The most common production pattern: retrieve relevant documents, stuff them into context, then ask the model to answer based on that context.

public async Task<string> AnswerWithContextAsync(string question, string userId)
{
    // 1. Retrieve relevant documents (from OpenSearch, Kendra, or your own vector store)
    var relevantDocs = await _searchService.SearchAsync(question, maxResults: 5);
    
    // 2. Build context from retrieved documents
    var context = string.Join("\n---\n", relevantDocs.Select(d => d.Content));
    
    // 3. Ask the model with context
    var response = await _bedrockClient.ConverseAsync(new ConverseRequest
    {
        ModelId = "anthropic.claude-sonnet-4-20250514",
        System = new List<SystemContentBlock>
        {
            new() { Text = "Answer the user's question based only on the provided context.
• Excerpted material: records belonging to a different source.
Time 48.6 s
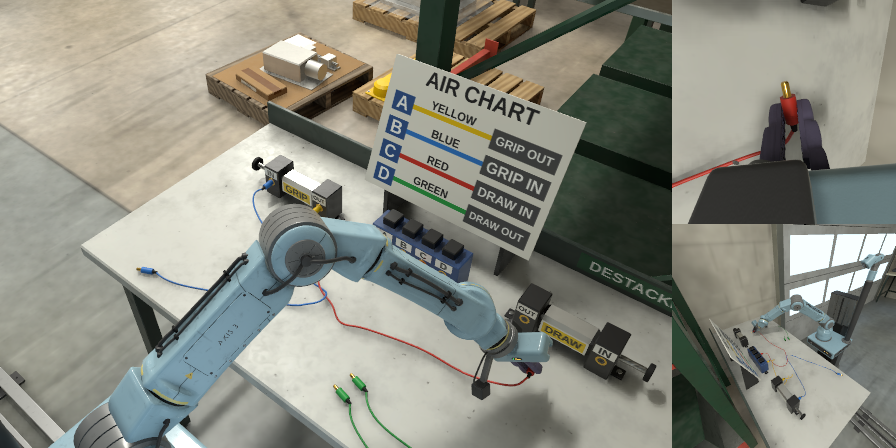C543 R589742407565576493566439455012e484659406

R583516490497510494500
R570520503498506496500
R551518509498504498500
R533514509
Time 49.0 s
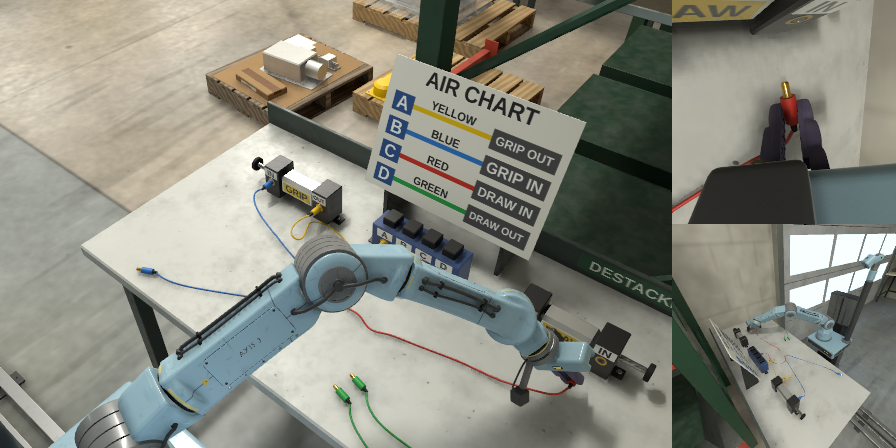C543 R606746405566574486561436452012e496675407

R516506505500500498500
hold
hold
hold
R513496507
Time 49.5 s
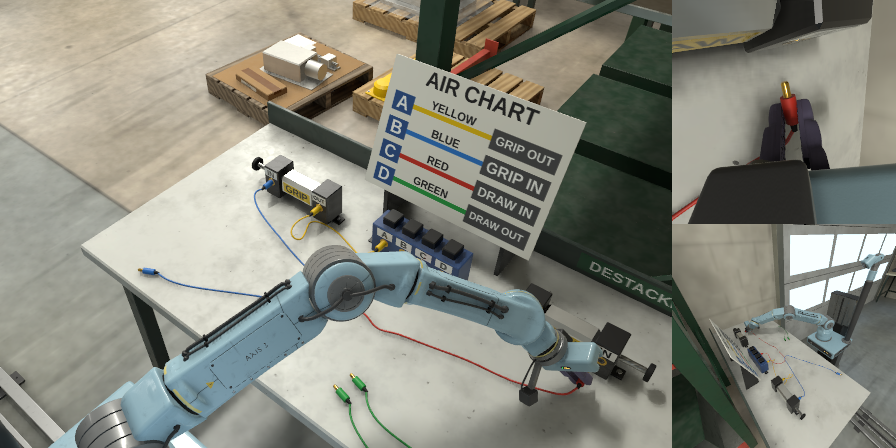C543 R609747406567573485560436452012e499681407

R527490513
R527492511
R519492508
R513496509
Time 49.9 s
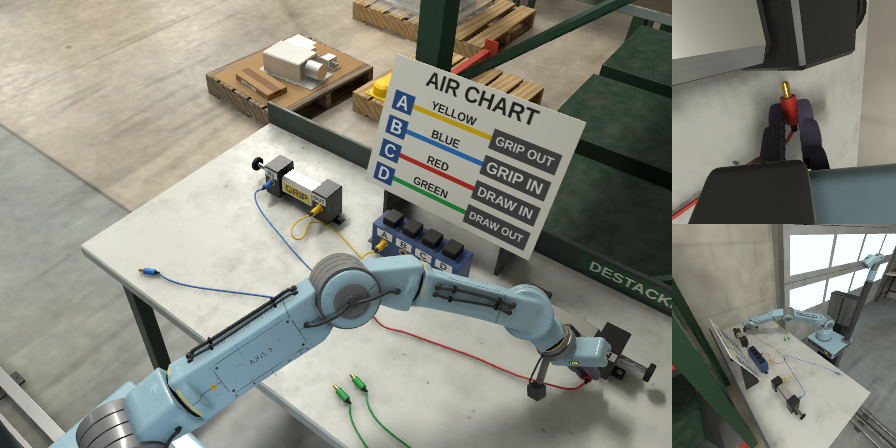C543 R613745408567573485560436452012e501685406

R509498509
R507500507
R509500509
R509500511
If the context doesn't contain the answer, say so." },
        },
        Messages = new List<Message>
        {
            new()
            {
                Role = ConversationRole.User,
                Content = new List<ContentBlock>
                {
                    new() { Text = $"Context:\n{context}\n\nQuestion: {question}" },
                },
            },
        },
        InferenceConfig = new InferenceConfiguration { MaxTokens = 1000, Temperature = 0.2f },
    });
    
    return response.Output.Message.Content[0].Text;
}

CDK Setup (C#)

using Amazon.CDK;
using Amazon.CDK.AWS.IAM;
using Amazon.CDK.AWS.Bedrock;

// Grant Lambda access to invoke Bedrock models
lambdaFunction.AddToRolePolicy(new PolicyStatement(new PolicyStatementProps
{
    Actions = new[]
    {
        "bedrock:InvokeModel",
        "bedrock:InvokeModelWithResponseStream",
    },
    Resources = new[]
    {
        $"arn:aws:bedrock:{Aws.REGION}::foundation-model/anthropic.claude-sonnet-4-20250514",
        $"arn:aws:bedrock:{Aws.REGION}::foundation-model/anthropic.claude-haiku-4-20250514",
    },
}));

Cost Management

Bedrock charges per token (input and output). In a production application, you need guardrails:

public class BedrockCostGuard
{
    private const int MaxInputTokensPerRequest = 4000;
    private const decimal MaxDailyCostPerUser = 1.00m; // $1/user/day
    
    public async Task<bool> CanInvokeAsync(string userId)
    {
        var todayUsage = await _usageTracker.GetDailyUsageAsync(userId);
        return todayUsage.EstimatedCost < MaxDailyCostPerUser;
    }
}

Rough pricing (Claude Sonnet):

Input: ~$3 per million tokens
Output: ~$15 per million tokens

A typical question-answer interaction (500 token prompt + 300 token response) costs ~$0.006. RAG with large context windows gets expensive fast. 4000 tokens of context + response is ~$0.02 per query.

Tips

Use the Converse API: not the legacy InvokeModel API. Converse works across all models with the same interface and supports tool use natively.
Stream for user-facing responses. Waiting 3-5 seconds for a full response feels broken. Streaming the first token in 200ms feels responsive.
Temperature matters. Use low temperature (0.1-0.3) for factual/structured tasks, higher (0.7-1.0) for creative tasks.
Implement retry with backoff. Bedrock throttles at high concurrency. Use exponential backoff with jitter.
Log everything. Token counts, latency, model responses. You need this for cost tracking and debugging hallucinations.
Bedrock Guardrails can filter harmful content, PII, and off-topic responses without custom code. Configure them per-model in the Bedrock console.